DIY Barn Door Hardware

WARNING – long and picture heavy tutorial to follow!

Remember my last post and I said I had something BIG planned for this door?

Well that something big was to replace the existing door to leading to our laundry room with this beautiful door and mount it on sliding barn door track.  Here is what the door looked like previously (ignore the missing trim around the door – we removed it before I remembered to take the before picture).

The plan was/is to install 2 of these doors in our house.  But the price tag was far too high for me to swing…especially for 2 doors.  It’s been a while since I checked, but I think the cost would be around $350 per door just for the hardware.  After seeing that, I searched E-bay and Craig’s List for a bargain, but never found one.

A friend of mine came over for Super Bowl and I told her what I was looking for.  She told me about her neighbor who made  his own hardware for a door in his house.  I was skeptical so the very next day she went over to his house, e-mailed me a couple of pictures of his door and gave me his contact information.  I was blown away how good it looked!  So I contacted him and he told me roughly how he did it.

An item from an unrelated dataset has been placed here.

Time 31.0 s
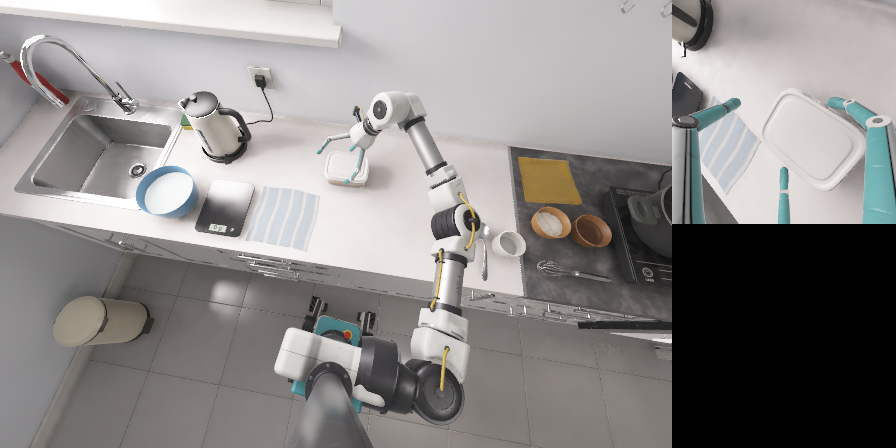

First of all you need to find a door that is bigger than your door opening.  Antique pocket doors work great, but unless you get lucky you’ll pay a high price for those.  My sister found me 2 doors at an estate sale for $10 each.  At the time, I was looking for doors for my desk made out of doors (seen here).  But when I saw how nice the doors were (with the hardware intact) and how big they were, I saved them for the barn door project.

I didn’t get a very good before picture did I?  Oh well here is one of them in the garage getting ready to be stripped.  But first I had to remove the hardware.  Isn’t it gorgeous?

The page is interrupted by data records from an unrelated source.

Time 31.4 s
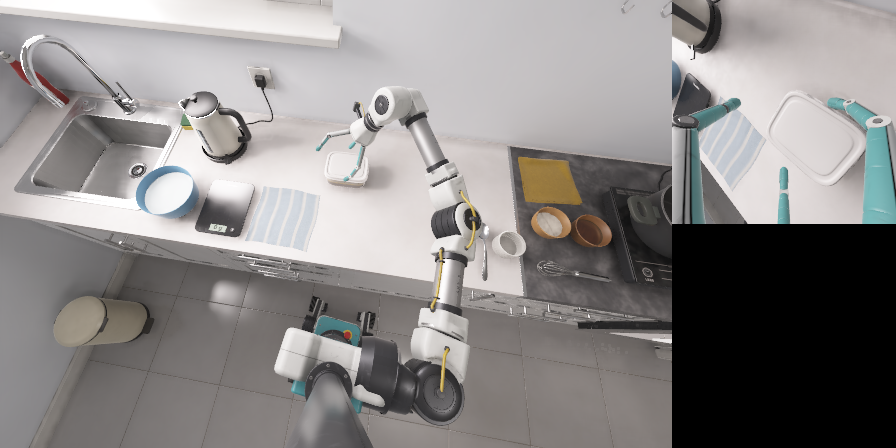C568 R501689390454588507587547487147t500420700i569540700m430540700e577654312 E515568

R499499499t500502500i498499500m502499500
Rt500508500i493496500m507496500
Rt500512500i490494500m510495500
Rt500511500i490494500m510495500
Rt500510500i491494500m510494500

While I worked on the door, my husband work on removing the trim around the door, repairing the wall behind the trim, and working on the hardware.

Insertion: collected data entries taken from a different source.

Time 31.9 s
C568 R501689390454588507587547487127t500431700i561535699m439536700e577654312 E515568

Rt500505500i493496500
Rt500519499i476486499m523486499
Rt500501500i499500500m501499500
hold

After much debate between the 2 of us as to what we wanted to do about the condition of the wall behind the trim, we finally decided we wanted to go the easy route.  Rather than take the time to repair with sheet-rock, we went to the hardware store and purchased a single piece of lattice that was wide enough to cover the opening.  We got 22 feet of lattice for $14.74 .  We sanded down the wall around the opening, installed the trim and once we painted the wall (and trim) it is barely noticeable.

Here is a list of supplies that we picked up from Home Depot for the hardware that mounts to the door:

(NOTE:  this picture was taken before we went back to the hardware store to pick up supplies we didn’t purchase enough of to begin with.  But this picture shows what the supplies look like and how they are used in the project)

2 (3″) pulleys – this is a garage door part – $8.98

2 hex bolts (this replaces the bolt that comes with the pulley – receipt doesn’t mention the size) – $2.16

2 (3/8) hex nuts (this fits above bolt) – $.70 and 2 lock-washers to fit – $.40

4 frame anchors – found with the decking supports  – $11.92

2 (1 1/2 x 1/4) lag screws – $.42 and 2 lock-washers to fit $.40

8 (1 x 1/4) lag screws – $1.20 and 6 lock-washers to fit – $1.60

4 (5/16) washers – $.48

The first step was to alter the frame anchors to fit the door.  Because the thickness of the door was a bit shorter than the length of the short part of the frame anchor, my husband had to grind down  the short ends on all 4 frame anchors.  Once the correct length is achieved, he drilled 2 holes in the short side of each frame anchor, making sure the holes match up when the frames are assembled.  Long screws will go into these holes to help hold the door in place from the top.

2 more holes are drilled into the long side of 2 of the frames to help hold the door from the front.  You can see where we drilled these holes in the picture below.  They are the 2 holes to the right of the bolt on the left frame (the 2 smaller uneven holes aren’t used).

Here is the hardware needed to install the track to the wall:

6 (3 x 5/16) lag screws – $2.76 and 6 lock-washers to fit – $1.20

36 (5/16) washers – $4.80

For the track itself, you can purchase 1/4″ thick steel at Home Depot.  We originally picked up 2 (3 foot) lengths for $8.79 each.  We then sent this steel to my brother to weld together to make it into a 6 foot length.  However, he instead picked us up some 1/4″ thick steel from Metal by the Foot for less than $6.00 so we returned the steel to Home Depot.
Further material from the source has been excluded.